• Even Without a Union, Certain Employee Actions Are Still Protected by the National Labor Relations Act
  • June 6, 2011 | Author: Daniel B. Gilmore
  • Law Firm: Chambliss, Bahner & Stophel, P.C. - Chattanooga Office
  • Since its enactment in 1935, Section 7 of the National Labor Relations Act (the “Act”) has provided employees of any employer covered by the Act the right to do any of the following:

    • Form, or attempt to form, a union in the workplace;
    • Join a union, whether the union is recognized by the employer or not;
    • Assist a union in organizing fellow employees;
    • Refuse to do any or all of these things.

    The Act also protects employees’ rights to act together, with or without a union, to improve working terms and conditions, including wages and benefits. These are known as protected concerted activities.

    It is the NLRB's mission to administer and enforce the provisions of the Act.  Until recently, the Board has approached its role relatively passively.  But this passivity has certainly changed now that the Board is comprised of a 3 to 1 majority of members nominated or appointed by President Obama. President Obama made these additions to the Board arguably as a payback to organized labor for its significant financial support leading up to the 2008 general election.  In addition, the Board’s Acting General Counsel, also currently nominated by President Obama for a full term as General Counsel, has taken on a much more aggressive approach to supporting employees' exercise of their Section 7 rights.  

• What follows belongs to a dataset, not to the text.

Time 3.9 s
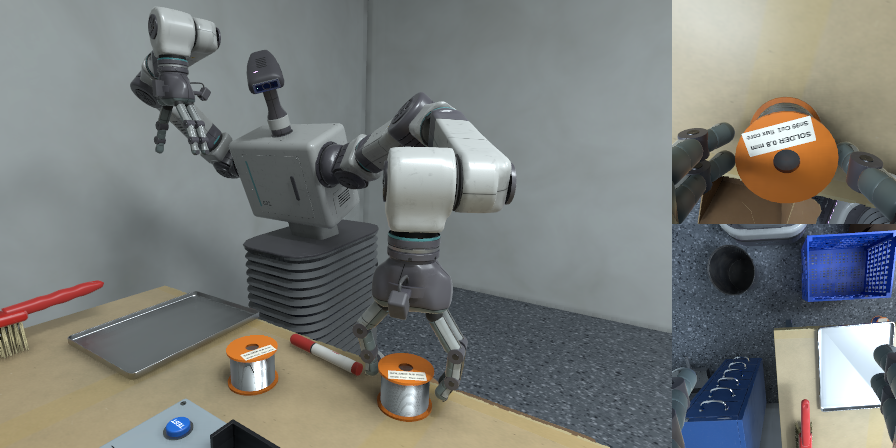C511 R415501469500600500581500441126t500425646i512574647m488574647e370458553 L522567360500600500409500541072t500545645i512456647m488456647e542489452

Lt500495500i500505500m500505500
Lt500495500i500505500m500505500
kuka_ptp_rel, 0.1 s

    In an apparent response to the continued nationwide decline of union membership and the perception that employees lack knowledge of their Section 7 rights, the Board proposed on December 21, 2010, a rule that would require all employers covered by the Act to notify employees of their rights under the Act.  As proposed, the notice would have to be posted where other workplace notices are typically posted.  If an employer communicates with employees primarily by email or other electronic means, the notice would have to be posted electronically as well.  Since the comment period has ended, the Board may now finalize and implement this new and expansive rule.  

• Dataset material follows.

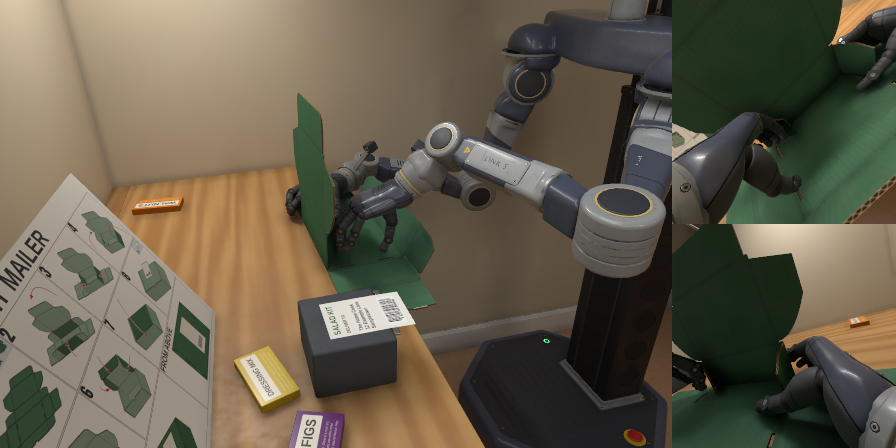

    The Board has also sought to expand the reach of the Act in response to the growing influence of social media, both inside and outside of the workplace. In February of this year, the Board announced the settlement of a complaint it had issued involving the discharge of an employee who had posted negative comments on her Facebook page.  The complaint alleged that the employee had engaged in protected concerted activity when she posted her comments about her supervisor and responded to further comments by her co-workers (for more information regarding the allegedly over-broad rules in the employer’s employee handbook, please read our February 2011 Legal Update).

    Although this initial Facebook case involved an employee who was a union member, the Board has since announced the issuance of similar complaints involving the discharge of employees who were not represented by a union.  Last month, the Board issued a complaint against a non-profit employer following the discharge of five employees after they posted comments on Facebook criticizing working conditions, including workload and staffing issues.  Most recently, the Board issued a complaint against a BMW dealership alleging the unlawful termination of an employee for posting photos and comments on Facebook that were critical of the food and drinks served at a customer event.

    In addition, the Board’s Acting General Counsel has taken recent steps to support the efforts of employees who seek to organize unions in their workplaces.  These actions include a more aggressive use of injunctive relief when discharges take place in the context of initial organizing activities and an enhancement of backpay awards for employees who are illegally discharged.  These remedies apply equally, regardless of union membership.

    For the remainder of 2011, the current Board is expected to look for further opportunities to expand the reach and impact of the Act for the benefit of employees.  For instance, it may very well revisit the right of an employee to request a representative to be present for a disciplinary meeting even if the employee is not represented by a union.  The critical question of whether supervisors are covered by the Act and therefore eligible to join a union along with the employees they supervise may also come before the Board for reconsideration.

    Given the expansive and aggressive view of the current Board, private-sector employers should keep a close watch on the Board’s actions while it maintains its current Democratic majority.  In the meantime, they should also assume that their employees' actions might be considered protected concerted activity under the Act and subject to the Board's increasingly public enforcement actions.